Inicialmente, não se verifica a alegada violação ao art. 1.022 do CPC. O órgão julgador enfrentou, de forma suficiente e fundamentada, as questões relevantes ao deslinde da controvérsia, expondo as razões pelas quais concluiu pela improcedência da pretensão indenizatória, notadamente diante da desproporção entre o valor estimado no laudo pericial e o orçamento global do empreendimento, bem como do risco de duplicidade indenizatória decorrente da existência de múltiplas demandas individuais relacionadas aos mesmos alegados vícios construtivos. O fato de o acórdão não acolher a tese defendida pela parte recorrente quanto à alegada limitação do laudo às áreas comuns do condomínio não configura negativa de prestação jurisdicional.
No caso, o acórdão recorrido concluiu pela improcedência da pretensão indenizatória ao consignar a incompatibilidade entre o valor estimado no laudo pericial e o orçamento global do empreendimento, bem como o risco de duplicidade indenizatória diante da multiplicidade de ações individuais ajuizadas por condôminos envolvendo vícios semelhantes relacionados ao mesmo conjunto residencial.
Nesse contexto, as alegações de afronta aos arts. 489, §1º, IV e VI, 371, 479 e 509, I, do CPC, bem como aos arts. 6º, 14 e 47 do CDC, pressupõem a revisão das premissas fáticas adotadas pelo acórdão recorrido, especialmente quanto ao alcance do laudo pericial, à alegada distinção entre vícios das áreas comuns e das unidades autônomas, à proporcionalidade dos valores estimados para os reparos e à própria configuração do risco de duplicidade indenizatória.
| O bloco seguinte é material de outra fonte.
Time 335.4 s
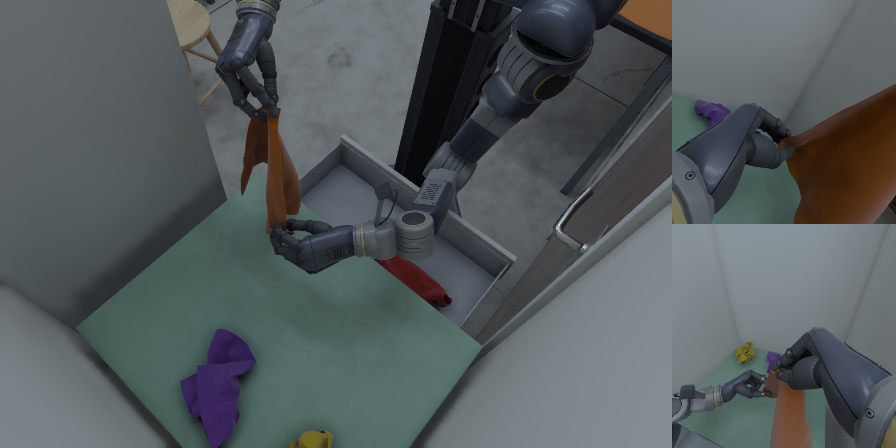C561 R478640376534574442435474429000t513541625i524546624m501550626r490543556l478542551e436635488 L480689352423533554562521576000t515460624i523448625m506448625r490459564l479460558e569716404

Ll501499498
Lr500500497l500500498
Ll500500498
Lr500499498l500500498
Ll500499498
Tal providência envolve, ainda, a análise da suficiência dos elementos técnicos que instruíram a perícia, inclusive da documentação de engenharia apresentada nos autos, circunstância que evidencia a necessidade de reexame do conjunto fático-probatório, providência inviável em sede de recurso especial, nos termos da Súmula 7 do STJ (“A pretensão de simples reexame de prova não enseja recurso especial”).
Por fim, no tocante à alínea “c” do permissivo constitucional, a parte recorrente não procedeu ao indispensável cotejo analítico entre os acórdãos confrontados, deixando de demonstrar, de forma específica, a similitude fática entre os paradigmas indicados e o entendimento adotado no acórdão recorrido, com transcrição de trechos aptos à demonstração da alegada divergência, circunstância que impede a configuração do dissídio jurisprudencial, nos termos do art. 1.029, §1º, do CPC e do art. 255 do RISTJ.
Ante o exposto, INADMITO o Recurso Especial, com fundamento no art. 1.030, V, do Código de Processo Civil.